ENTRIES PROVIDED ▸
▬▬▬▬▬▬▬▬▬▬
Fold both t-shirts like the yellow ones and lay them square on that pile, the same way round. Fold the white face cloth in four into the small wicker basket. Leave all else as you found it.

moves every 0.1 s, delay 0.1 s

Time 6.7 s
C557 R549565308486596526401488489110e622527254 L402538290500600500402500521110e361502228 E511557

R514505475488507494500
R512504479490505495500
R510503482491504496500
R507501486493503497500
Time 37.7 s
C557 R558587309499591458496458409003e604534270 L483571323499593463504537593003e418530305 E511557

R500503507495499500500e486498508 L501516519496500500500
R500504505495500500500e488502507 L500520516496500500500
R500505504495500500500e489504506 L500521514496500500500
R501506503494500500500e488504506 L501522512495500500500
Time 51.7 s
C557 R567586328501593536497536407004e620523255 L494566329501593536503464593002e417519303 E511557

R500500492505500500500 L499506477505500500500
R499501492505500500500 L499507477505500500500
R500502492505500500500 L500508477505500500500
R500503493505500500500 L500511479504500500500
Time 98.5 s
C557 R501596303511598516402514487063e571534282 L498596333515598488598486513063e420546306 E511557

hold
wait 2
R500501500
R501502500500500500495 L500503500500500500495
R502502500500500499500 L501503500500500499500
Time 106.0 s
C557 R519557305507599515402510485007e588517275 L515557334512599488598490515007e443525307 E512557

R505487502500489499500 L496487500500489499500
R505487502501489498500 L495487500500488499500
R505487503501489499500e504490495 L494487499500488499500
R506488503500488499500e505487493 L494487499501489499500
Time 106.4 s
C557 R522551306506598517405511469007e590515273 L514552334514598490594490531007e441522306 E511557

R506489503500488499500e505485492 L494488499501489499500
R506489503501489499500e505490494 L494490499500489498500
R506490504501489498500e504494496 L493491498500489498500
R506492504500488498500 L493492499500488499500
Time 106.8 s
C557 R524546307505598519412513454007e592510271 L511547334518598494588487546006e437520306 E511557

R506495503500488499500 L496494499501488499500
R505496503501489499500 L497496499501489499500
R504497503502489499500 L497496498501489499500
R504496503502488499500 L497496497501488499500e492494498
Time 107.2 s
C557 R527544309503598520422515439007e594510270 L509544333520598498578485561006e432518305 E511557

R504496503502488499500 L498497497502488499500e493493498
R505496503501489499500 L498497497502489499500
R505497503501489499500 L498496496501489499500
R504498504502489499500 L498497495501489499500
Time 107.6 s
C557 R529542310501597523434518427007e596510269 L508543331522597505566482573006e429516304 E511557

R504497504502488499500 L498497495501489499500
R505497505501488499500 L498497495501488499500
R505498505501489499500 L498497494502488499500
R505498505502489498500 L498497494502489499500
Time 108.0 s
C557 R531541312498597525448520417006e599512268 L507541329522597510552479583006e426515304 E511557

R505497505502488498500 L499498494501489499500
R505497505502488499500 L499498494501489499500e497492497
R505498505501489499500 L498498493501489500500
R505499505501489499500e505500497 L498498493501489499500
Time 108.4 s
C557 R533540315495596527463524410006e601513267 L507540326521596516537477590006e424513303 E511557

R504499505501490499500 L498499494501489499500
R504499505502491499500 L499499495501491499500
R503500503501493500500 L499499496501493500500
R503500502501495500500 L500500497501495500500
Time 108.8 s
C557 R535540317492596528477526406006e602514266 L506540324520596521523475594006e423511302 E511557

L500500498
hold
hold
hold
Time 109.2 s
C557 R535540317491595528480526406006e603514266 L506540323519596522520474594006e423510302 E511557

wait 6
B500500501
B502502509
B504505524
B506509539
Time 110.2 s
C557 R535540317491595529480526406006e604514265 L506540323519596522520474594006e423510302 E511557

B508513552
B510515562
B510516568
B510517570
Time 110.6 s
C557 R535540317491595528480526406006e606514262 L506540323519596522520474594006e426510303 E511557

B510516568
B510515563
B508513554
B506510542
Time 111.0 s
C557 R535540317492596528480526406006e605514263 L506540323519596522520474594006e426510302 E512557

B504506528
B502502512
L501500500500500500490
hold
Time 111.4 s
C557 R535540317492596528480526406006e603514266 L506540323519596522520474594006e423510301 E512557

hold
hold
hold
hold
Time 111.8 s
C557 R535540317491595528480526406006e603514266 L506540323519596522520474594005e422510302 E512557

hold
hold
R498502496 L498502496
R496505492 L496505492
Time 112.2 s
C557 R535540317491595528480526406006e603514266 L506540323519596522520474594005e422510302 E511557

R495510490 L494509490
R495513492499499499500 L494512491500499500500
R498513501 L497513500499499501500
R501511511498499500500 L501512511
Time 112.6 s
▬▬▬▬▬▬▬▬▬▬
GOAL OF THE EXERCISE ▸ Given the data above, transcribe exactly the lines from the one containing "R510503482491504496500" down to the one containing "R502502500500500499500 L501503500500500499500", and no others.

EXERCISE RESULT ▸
R510503482491504496500
R507501486493503497500
Time 37.7 s
C557 R558587309499591458496458409003e604534270 L483571323499593463504537593003e418530305 E511557

R500503507495499500500e486498508 L501516519496500500500
R500504505495500500500e488502507 L500520516496500500500
R500505504495500500500e489504506 L500521514496500500500
R501506503494500500500e488504506 L501522512495500500500
Time 51.7 s
C557 R567586328501593536497536407004e620523255 L494566329501593536503464593002e417519303 E511557

R500500492505500500500 L499506477505500500500
R499501492505500500500 L499507477505500500500
R500502492505500500500 L500508477505500500500
R500503493505500500500 L500511479504500500500
Time 98.5 s
C557 R501596303511598516402514487063e571534282 L498596333515598488598486513063e420546306 E511557

hold
wait 2
R500501500
R501502500500500500495 L500503500500500500495
R502502500500500499500 L501503500500500499500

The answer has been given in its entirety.